高等教育

大学のQRコード:キャンパスのポスター・講義室・実験機器

キャンパスの掲示板にあるQRコードは、通りかかった学生が腕を伸ばした距離で読み取れなければなりません。一方、同じリンクを案内サインに載せるなら2m先から読み取れる必要があり、つまり同じコードでも印刷するサイズは変わります。それぞれのコードは、自分たちで管理している大学ドメイン上の1ページに向けましょう。

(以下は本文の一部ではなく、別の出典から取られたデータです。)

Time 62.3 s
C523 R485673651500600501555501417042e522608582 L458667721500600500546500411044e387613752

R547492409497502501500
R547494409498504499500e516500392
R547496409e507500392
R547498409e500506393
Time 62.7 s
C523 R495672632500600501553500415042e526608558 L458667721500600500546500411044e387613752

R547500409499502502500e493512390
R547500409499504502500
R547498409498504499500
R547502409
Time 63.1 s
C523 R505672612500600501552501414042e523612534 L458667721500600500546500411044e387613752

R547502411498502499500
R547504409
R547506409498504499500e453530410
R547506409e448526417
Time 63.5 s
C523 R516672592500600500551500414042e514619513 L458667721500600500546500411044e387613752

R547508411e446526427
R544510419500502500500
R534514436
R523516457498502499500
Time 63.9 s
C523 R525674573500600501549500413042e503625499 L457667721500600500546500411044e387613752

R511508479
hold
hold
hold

読み取る距離に合わせてサイズを決め、隣にURLを文字でも印刷しておけば、スマホのカメラが働かないときでもサインは役目を果たします。

QRコードを作成
  • 読み取り距離に合わせたサイズ
  • 印刷対応のSVG書き出し
  • 無料・アカウント不要

大学がQRコードを印刷する理由

QRコードは印刷されたリンクです。だからキャンパスでは、誰かがスマホを手に立ち止まっている場所でこそ役に立ちます。掲示板を見ているとき、講義を聞いているとき、実験台で待っているとき、オープンキャンパスで教室を探しているときです。

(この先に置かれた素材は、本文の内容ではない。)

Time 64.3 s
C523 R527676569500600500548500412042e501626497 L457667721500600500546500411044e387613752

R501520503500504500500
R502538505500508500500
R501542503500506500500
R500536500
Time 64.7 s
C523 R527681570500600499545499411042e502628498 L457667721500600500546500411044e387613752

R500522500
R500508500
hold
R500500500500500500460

掲示板のポスターはスキャンされる、長いURLはされない

サークルのイベントや研究の被験者募集のポスターは、掲示板で他の30枚と場所を争っています。学科のパス名やフォームIDが入ったURLを書き写す人はいません。QRコードがあれば、ポスターは1秒で終わる行動になります。通りかかる人がポスターに割いてくれるのは、それだけです。

講義資料がログインの手間なく学生に届く

講義スライドや配布資料のQRコードは、1回のスキャンで学生を参考文献リスト、スライド、フィードバックフォーム、ゼミの申込ページへ送ります。リンク先は大学のログインの内側にあってもかまいません。コードが運ぶのはアドレスだけなので、認証はページ側で行われ、コードの中では起こりません。

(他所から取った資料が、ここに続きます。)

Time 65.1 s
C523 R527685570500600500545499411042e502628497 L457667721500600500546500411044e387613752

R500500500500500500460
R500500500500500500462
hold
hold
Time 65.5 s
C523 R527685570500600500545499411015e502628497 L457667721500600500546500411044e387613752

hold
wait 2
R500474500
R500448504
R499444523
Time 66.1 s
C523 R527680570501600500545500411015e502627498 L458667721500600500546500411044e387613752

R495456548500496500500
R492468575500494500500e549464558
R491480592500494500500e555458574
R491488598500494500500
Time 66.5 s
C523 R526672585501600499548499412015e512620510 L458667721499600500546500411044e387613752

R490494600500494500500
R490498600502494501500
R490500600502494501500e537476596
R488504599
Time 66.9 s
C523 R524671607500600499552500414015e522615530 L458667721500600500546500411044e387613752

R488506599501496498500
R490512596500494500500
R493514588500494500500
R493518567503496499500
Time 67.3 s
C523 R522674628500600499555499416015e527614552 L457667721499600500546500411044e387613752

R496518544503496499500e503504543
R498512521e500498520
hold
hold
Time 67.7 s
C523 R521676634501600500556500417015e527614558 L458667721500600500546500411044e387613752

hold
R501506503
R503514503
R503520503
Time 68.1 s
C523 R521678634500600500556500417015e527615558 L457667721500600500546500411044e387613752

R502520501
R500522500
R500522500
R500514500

オープンキャンパスとオリエンテーションは、アプリのない来訪者にも使える

受験生や保護者、学会の参加者は、大学のアプリも大学アカウントも持っていません。最近のiPhoneやAndroidはどれも標準カメラでQRコードを読み取るので、案内サインやオリエンテーション資料に印刷したコードは、何もインストールしなくても来訪者のスマホに届きます。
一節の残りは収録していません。